Прежде совершалось не менее грехов. Но разница существует огромная. Прежде уступали давлению страсти и верили в целомудрие и стыдливость; теперь же стыдливости не существует.

Сущность любви составляет отрицание любви посредством любви.

Любовь со времен Руссо взяла верх над стыдливостью; мы видим, что произошло из этого.

Я был смешон, говоря столько хорошего о женщинах.

Современная порнократия и изнеженность. Зараза распространяется повсюду — в Бельгии, Германии — точно так же, как и во Франции.

Франция опьянела при Людовике XIV от военной славы и внешнего блеска.

Двадцать лет после его смерти она утратила уже воспоминание о своих поражениях и потерях.

Она сделалась вольнодумной при Вольтере, Монтескье и Дидро…

Она сделалась сентиментальной при Руссо; сладострастие боролось в ней с любовью к роскоши.

Она снова опьянела от милитаризма, сына казармы, при Наполеоне I.

Потом ею овладела лихорадка дилетантизма, индустриализма, банкократии, якобинства.

Мужская сторона ее способностей слабела с увеличением ее распутства.

В настоящее время она — проститутка.

14 июня 1862. Присутствовал в Брюсселе, в «spectacle du Parc»[143], представление даваемо было Ровелели, прежним артистом Пале–Рояля, товарищем Тузе и Грасо.

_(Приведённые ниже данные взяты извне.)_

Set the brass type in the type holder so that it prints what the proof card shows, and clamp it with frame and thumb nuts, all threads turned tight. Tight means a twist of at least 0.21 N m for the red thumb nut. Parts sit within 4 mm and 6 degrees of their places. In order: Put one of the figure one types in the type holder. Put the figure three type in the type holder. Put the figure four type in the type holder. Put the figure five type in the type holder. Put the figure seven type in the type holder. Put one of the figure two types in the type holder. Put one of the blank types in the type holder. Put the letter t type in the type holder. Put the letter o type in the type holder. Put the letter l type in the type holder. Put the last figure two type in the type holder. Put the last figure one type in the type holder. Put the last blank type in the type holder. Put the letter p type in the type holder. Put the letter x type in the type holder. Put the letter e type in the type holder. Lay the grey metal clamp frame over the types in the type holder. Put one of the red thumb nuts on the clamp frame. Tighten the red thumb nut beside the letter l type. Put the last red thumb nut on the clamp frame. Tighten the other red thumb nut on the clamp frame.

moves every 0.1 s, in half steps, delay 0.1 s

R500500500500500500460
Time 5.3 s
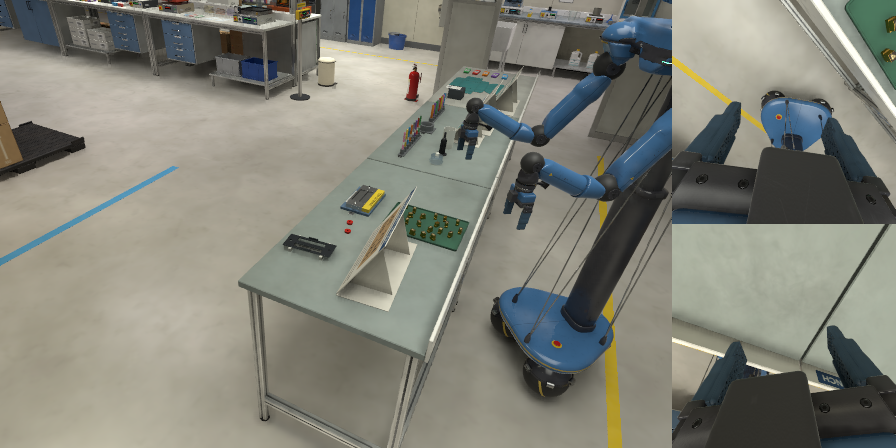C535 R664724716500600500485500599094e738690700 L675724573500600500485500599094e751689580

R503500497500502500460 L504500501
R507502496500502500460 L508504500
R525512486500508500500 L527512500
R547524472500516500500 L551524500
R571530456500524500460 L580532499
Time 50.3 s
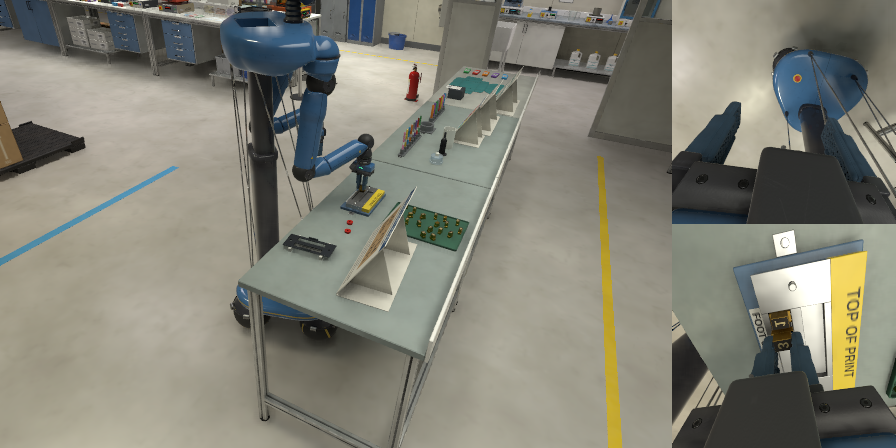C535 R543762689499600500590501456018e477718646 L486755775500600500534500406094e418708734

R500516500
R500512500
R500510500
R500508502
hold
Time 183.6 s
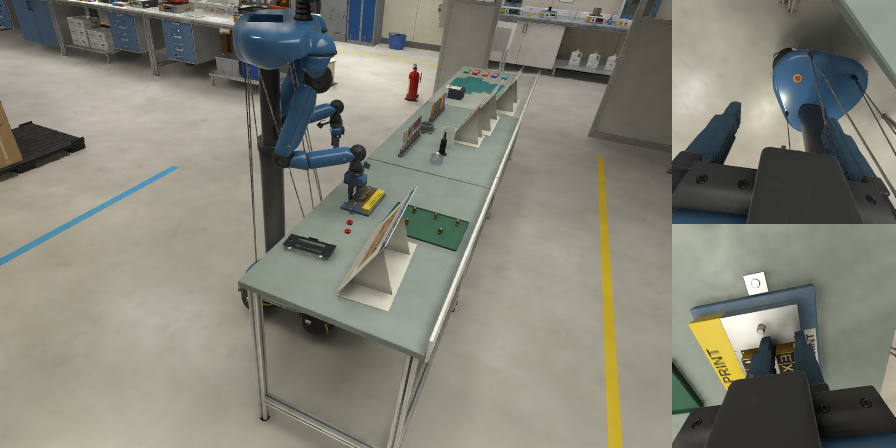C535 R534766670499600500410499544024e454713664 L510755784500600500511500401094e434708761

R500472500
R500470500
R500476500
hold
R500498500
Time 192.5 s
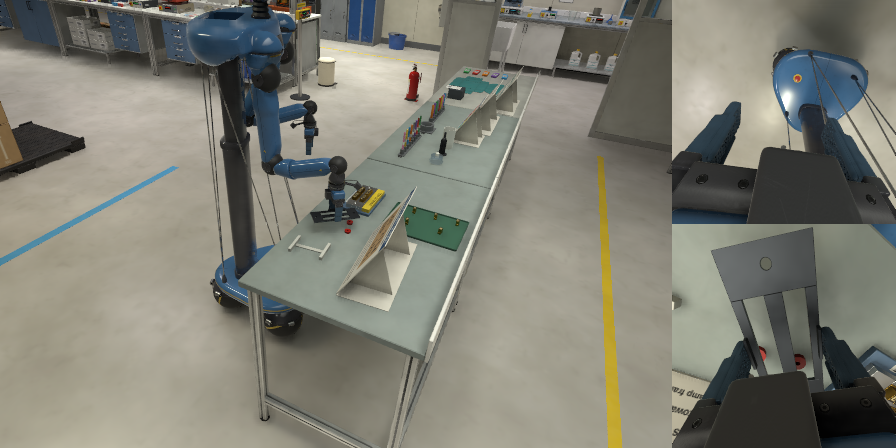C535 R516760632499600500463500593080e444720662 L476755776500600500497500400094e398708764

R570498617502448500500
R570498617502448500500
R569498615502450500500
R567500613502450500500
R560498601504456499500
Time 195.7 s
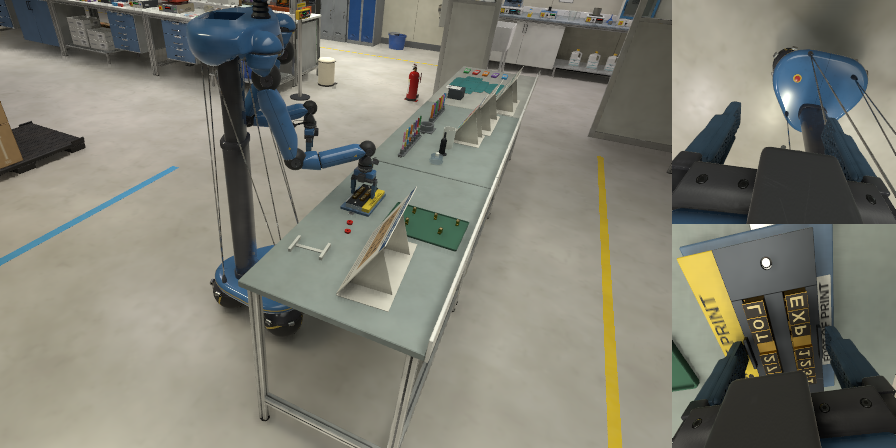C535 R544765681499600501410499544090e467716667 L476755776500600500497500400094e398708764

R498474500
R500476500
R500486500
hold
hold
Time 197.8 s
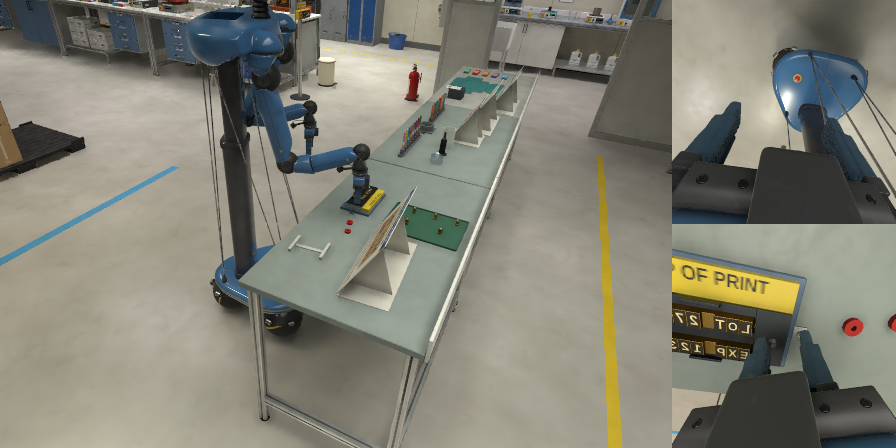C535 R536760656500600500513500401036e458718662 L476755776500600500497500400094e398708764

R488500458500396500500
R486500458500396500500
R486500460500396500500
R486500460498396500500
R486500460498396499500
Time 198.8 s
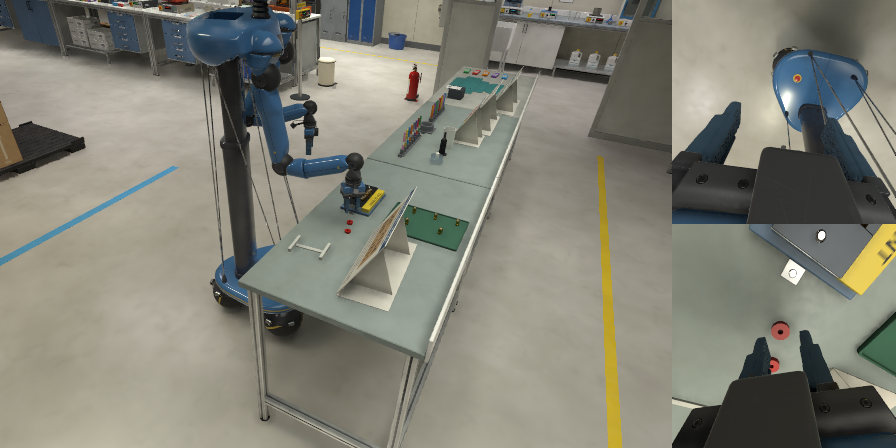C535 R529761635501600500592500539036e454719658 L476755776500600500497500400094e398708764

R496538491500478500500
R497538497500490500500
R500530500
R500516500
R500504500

«Une fièvre brulante; — Chez une petite ydame; — La ferme de Prime Bose»[144].

Все эти три пьесы могут служить хорошим примером возбужденности чувств, сладострастия и неприличия, овладевшего современными авторами. Публика мало понимает их, несмотря на свое распутство.

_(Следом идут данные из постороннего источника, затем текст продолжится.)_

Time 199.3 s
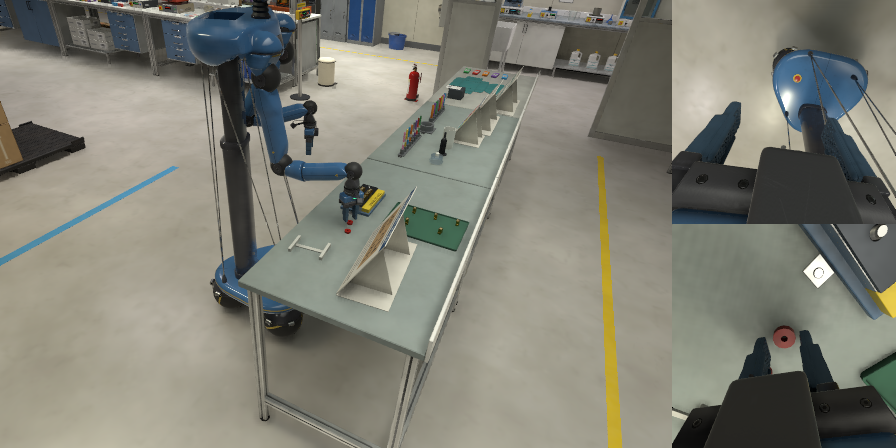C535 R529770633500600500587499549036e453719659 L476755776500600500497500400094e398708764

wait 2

Первая пьеса, какого–то Мелесвиля, похожа на satyriasis[145]. Она описывает влюбленного или, скорее, жаждущего женщин молодого человека, удерживаемого застенчивостью, равной его половому бешенству. Он постоянно рассуждает, постоянно погружен в сладострастные мечты; он приходит в отчаяние от своей трусости, экзальтируется, хочет посягнуть на самоубийство, то ненавидит женщин, то боготворит их и, наконец, превращается в животное, впадает в ликантропию[146] и лает (от любви), как собака!..

Все это пересыпано сальными остротами, двусмысленными, неприличными сценами…

А ведь во Франции есть цензура!

Автор выводит на сцену трех девушек, переодетых мальчиками и приглашающих к себе своего соседа; эти же самые девушки, одетые уже женщинами и которых влюбленный все еще принимает за мальчиков, хвастаются тем, что могут без всякого волнения целовать его!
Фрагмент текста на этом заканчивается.